J’ai 32 ans et j’habite une petite maison avec une véranda que je tiens à garder impeccable. Mon voisin, Don Samuel, est un septuagénaire qui vit seul et dont le jardin est complètement envahi par les pots, les arbustes et d’énormes plantes qui poussent à l’état sauvage. Depuis quelques mois, il m’exaspère. Chaque matin, en sortant prendre un café, mon appartement est jonché de feuilles mortes, de brindilles et de pétales fanés tombés de sa clôture. À contrecœur, je balaie en agitant bruyamment le balai pour qu’il entende bien ma frustration, et plus d’une fois, je lui ai crié depuis le couloir : « Don Samuel, taillez vos plantes, s’il vous plaît ! Je ne devrais pas avoir à ramasser vos déchets tous les jours ! »

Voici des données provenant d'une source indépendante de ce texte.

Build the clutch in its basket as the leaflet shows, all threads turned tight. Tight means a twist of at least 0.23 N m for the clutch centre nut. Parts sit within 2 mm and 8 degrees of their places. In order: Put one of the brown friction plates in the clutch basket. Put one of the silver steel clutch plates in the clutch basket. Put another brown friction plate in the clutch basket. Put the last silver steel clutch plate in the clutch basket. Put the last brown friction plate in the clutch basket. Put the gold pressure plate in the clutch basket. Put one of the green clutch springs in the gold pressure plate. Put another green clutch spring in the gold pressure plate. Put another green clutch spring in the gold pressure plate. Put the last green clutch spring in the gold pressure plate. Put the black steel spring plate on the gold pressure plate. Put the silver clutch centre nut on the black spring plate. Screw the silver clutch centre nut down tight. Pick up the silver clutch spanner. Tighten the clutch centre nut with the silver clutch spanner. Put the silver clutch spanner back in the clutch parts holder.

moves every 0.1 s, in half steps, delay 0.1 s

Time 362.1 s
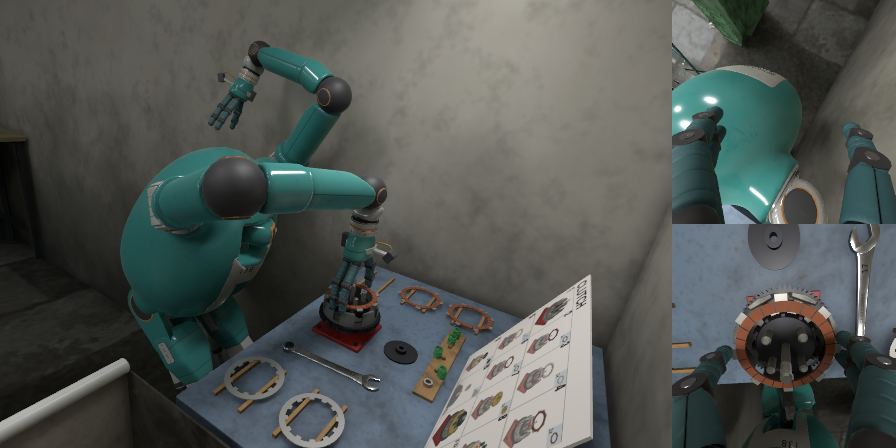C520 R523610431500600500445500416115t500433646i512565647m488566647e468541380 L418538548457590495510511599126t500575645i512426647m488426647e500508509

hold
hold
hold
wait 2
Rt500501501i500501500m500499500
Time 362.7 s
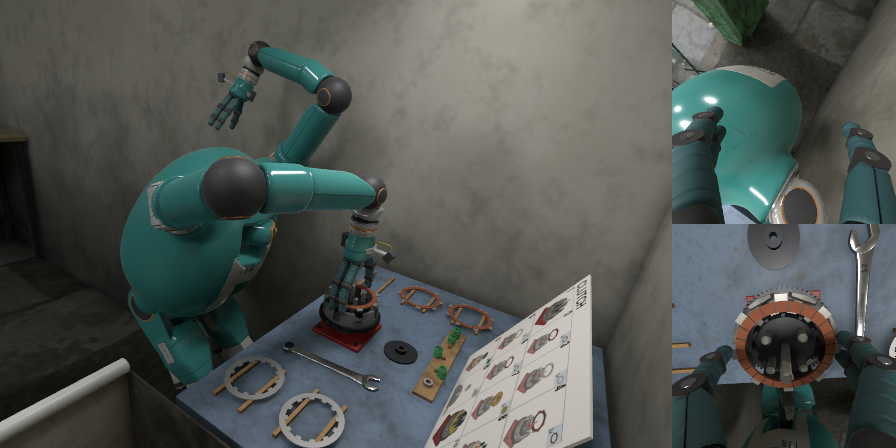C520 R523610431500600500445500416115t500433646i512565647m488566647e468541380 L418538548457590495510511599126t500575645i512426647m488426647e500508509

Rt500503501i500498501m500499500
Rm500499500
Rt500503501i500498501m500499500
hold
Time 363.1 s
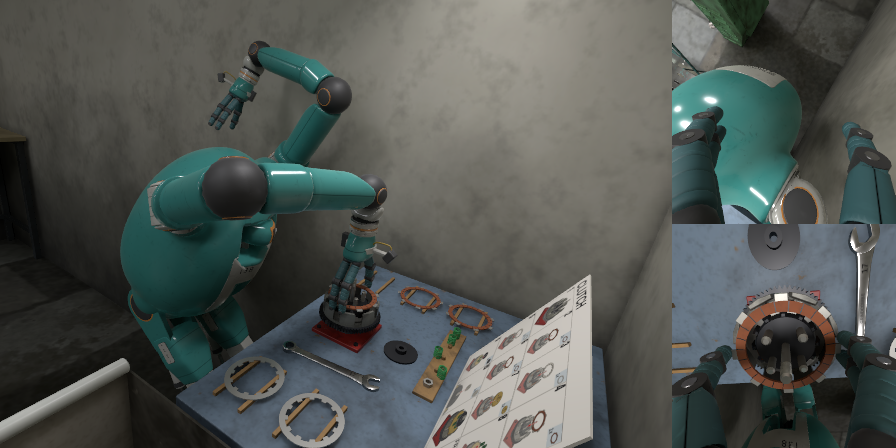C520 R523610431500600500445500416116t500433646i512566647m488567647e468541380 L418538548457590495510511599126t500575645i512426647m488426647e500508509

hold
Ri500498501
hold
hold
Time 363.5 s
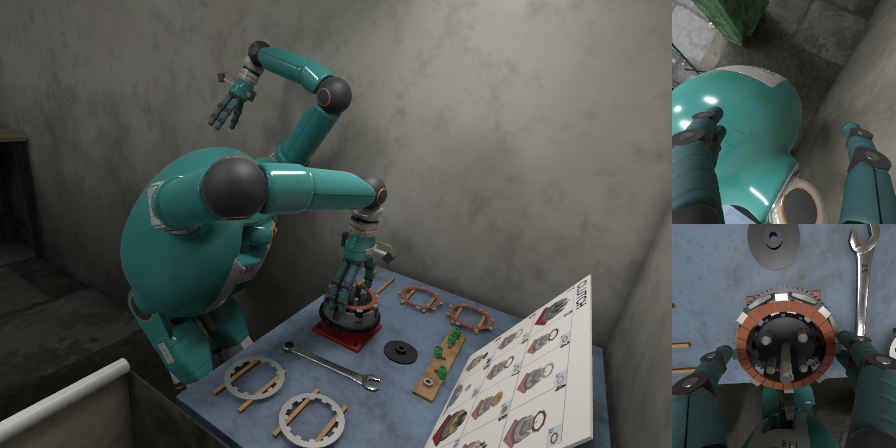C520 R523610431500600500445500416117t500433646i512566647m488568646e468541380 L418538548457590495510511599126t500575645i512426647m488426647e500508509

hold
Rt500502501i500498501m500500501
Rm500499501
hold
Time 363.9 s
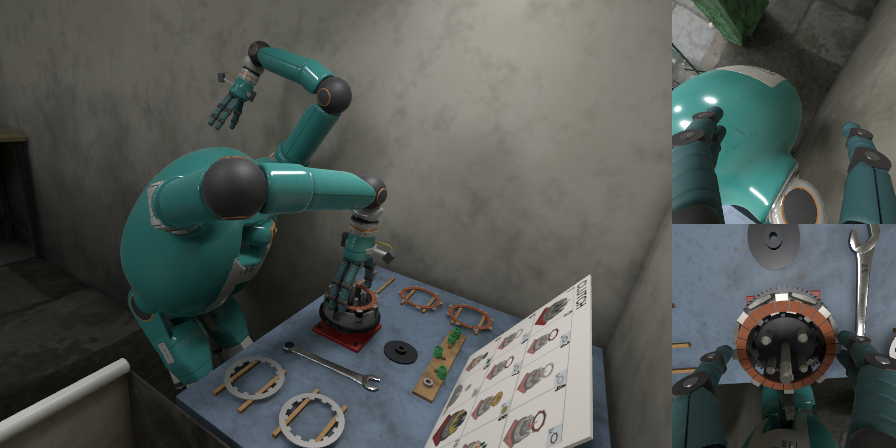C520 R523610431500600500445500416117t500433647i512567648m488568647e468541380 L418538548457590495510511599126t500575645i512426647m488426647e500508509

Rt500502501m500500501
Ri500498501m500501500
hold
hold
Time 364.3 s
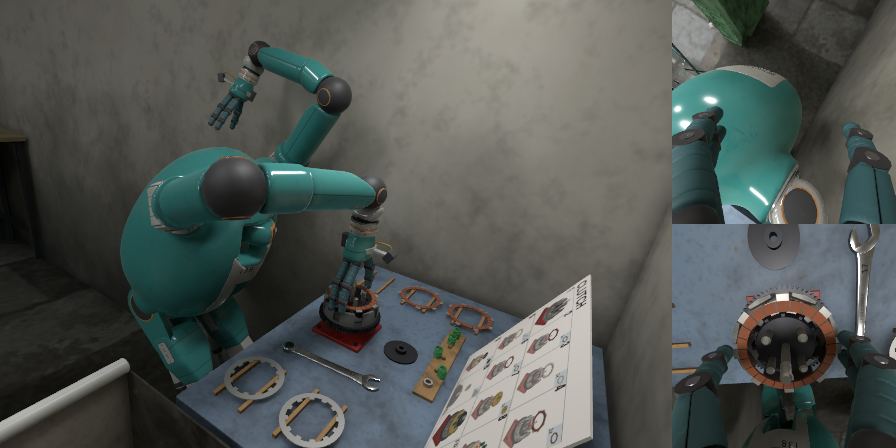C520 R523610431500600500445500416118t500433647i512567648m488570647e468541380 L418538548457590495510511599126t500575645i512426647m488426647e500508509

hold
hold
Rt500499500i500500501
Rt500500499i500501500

Le vieil homme m’a juste regardé timidement par la fenêtre, a murmuré des excuses et est rentré. Je me suis dit que c’était un vieux fainéant qui se fichait de vivre ensemble.
Ma colère a atteint son paroxysme hier, dimanche. Il était 14 heures, et le chien de Don Samuel, un vieux croisé qui l’accompagne constamment, gémissait et grattait désespérément à la porte d’entrée depuis des heures. Supposant que l’homme était absent et avait enfermé l’animal, je me suis précipitée chez lui, prête à lui dire ses quatre vérités à propos de ce bruit.

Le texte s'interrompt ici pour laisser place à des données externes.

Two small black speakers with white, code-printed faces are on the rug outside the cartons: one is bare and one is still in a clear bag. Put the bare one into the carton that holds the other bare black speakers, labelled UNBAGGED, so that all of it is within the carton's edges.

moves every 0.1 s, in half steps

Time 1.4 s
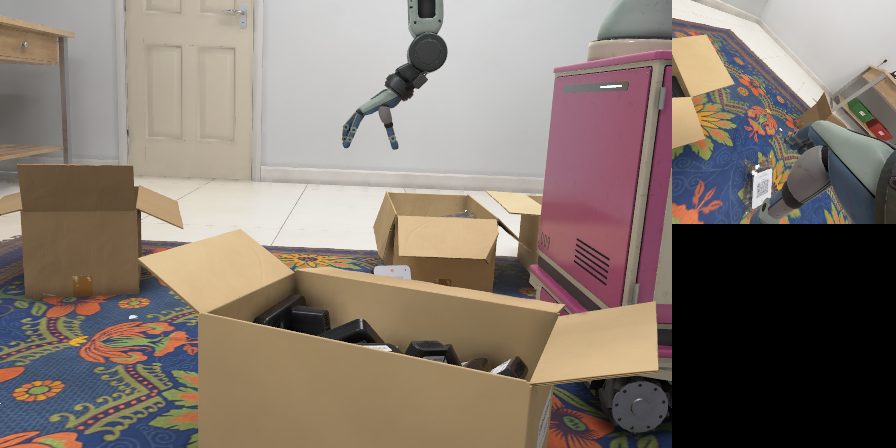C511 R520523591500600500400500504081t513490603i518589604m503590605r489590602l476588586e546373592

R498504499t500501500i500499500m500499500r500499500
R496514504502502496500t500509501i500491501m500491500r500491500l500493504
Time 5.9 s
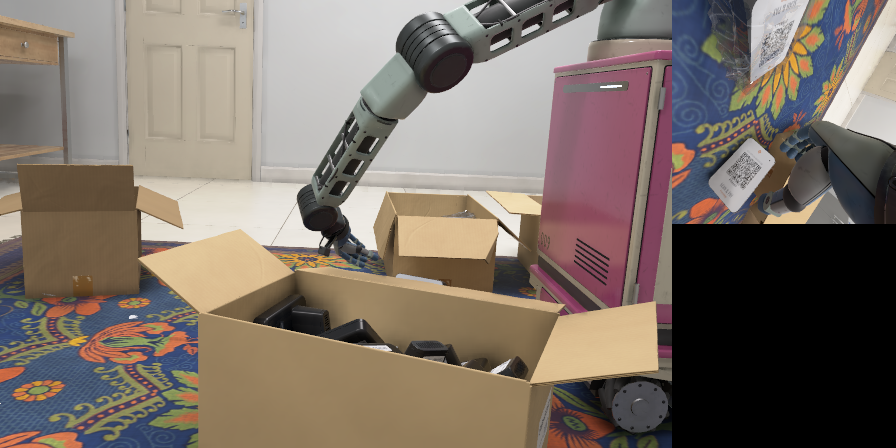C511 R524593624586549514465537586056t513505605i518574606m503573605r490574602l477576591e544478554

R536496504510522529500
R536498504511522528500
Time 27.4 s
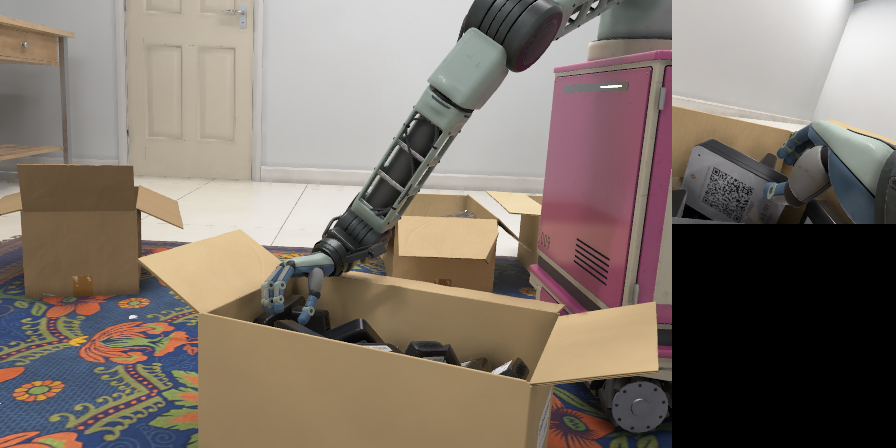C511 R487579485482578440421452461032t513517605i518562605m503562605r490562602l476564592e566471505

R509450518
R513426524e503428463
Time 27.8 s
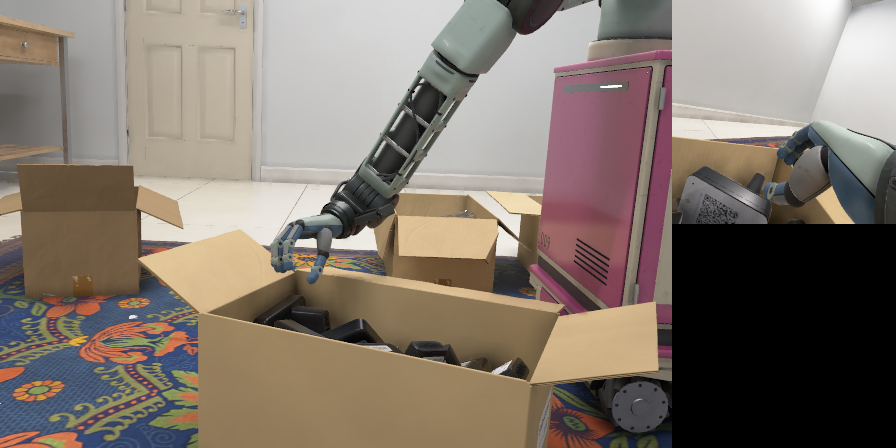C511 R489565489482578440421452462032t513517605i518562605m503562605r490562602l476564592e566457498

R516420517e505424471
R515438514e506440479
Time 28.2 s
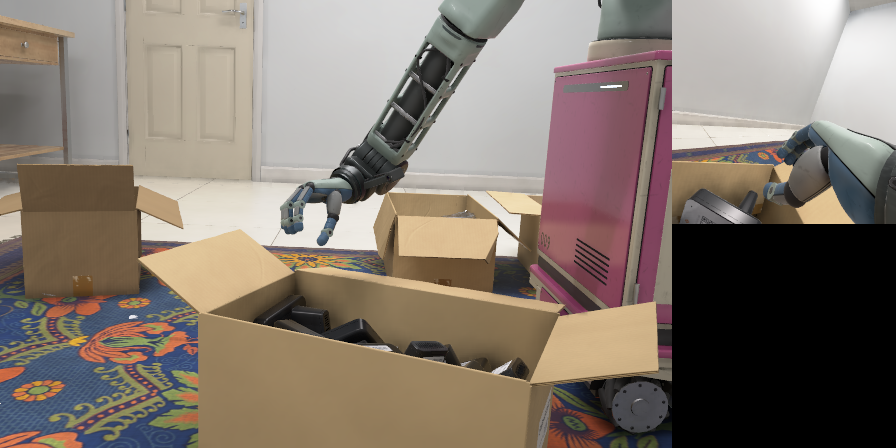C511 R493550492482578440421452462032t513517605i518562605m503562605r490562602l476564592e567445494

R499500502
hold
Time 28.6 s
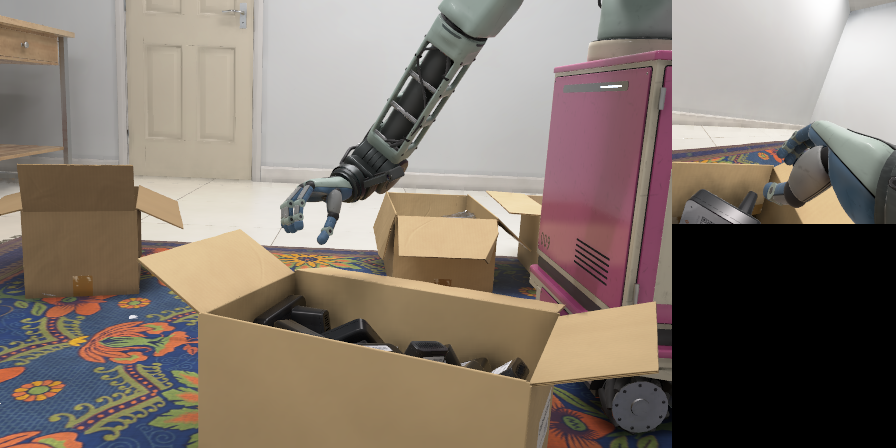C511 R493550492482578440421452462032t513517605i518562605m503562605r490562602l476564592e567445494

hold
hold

J’ai sonné trois fois, mais personne n’a répondu. En poussant la porte en bois, je me suis rendu compte qu’elle n’était pas verrouillée.
Je suis entrée prudemment dans la pièce, j’ai appelé son nom et j’allais me plaindre, mais un frisson m’a parcourue en arrivant dans la cuisine. Don Samuel était assis, pâle et respirant difficilement, sur le sol en béton, appuyé contre le mur. Il avait fait une mauvaise chute à cause de son hypertension et était resté allongé là presque toute la journée, incapable de se relever ou d’atteindre son téléphone, tandis que son chien essayait d’attirer son attention depuis l’embrasure de la porte.
Je me suis agenouillée par terre, terrifiée, j’ai pris sa main, tremblante de froid, et j’ai immédiatement appelé une ambulance. En attendant les ambulanciers, j’ai mis un oreiller sous sa tête et je me suis excusée d’être entrée dans cet état. Don Samuel, les larmes aux yeux, m’a serré faiblement les doigts, a regardé par la porte-fenêtre qui donnait sur ma maison et a dit d’une voix brisée qui m’a fendu le cœur :
« Merci d’être venu, voisin… et veuillez excuser les feuilles sur votre porche. Pour être honnête, je ne les ai pas taillées car ma femme avait planté ces grands bougainvilliers avant de mourir. Mes mains ne sont plus assez fortes pour m’en occuper correctement, mais je les ai laissées pousser vers vous car chaque matin, lorsque vous sortiez, agacé, pour les balayer, le bruit de votre balai et de vos pas était la seule chose qui me faisait sentir, dans ce silence, que quelqu’un était près de moi. C’était le signe que je n’étais pas complètement seul au monde. »
J’ai ressenti un coup si violent à l’estomac que les larmes ont jailli de façon incontrôlable.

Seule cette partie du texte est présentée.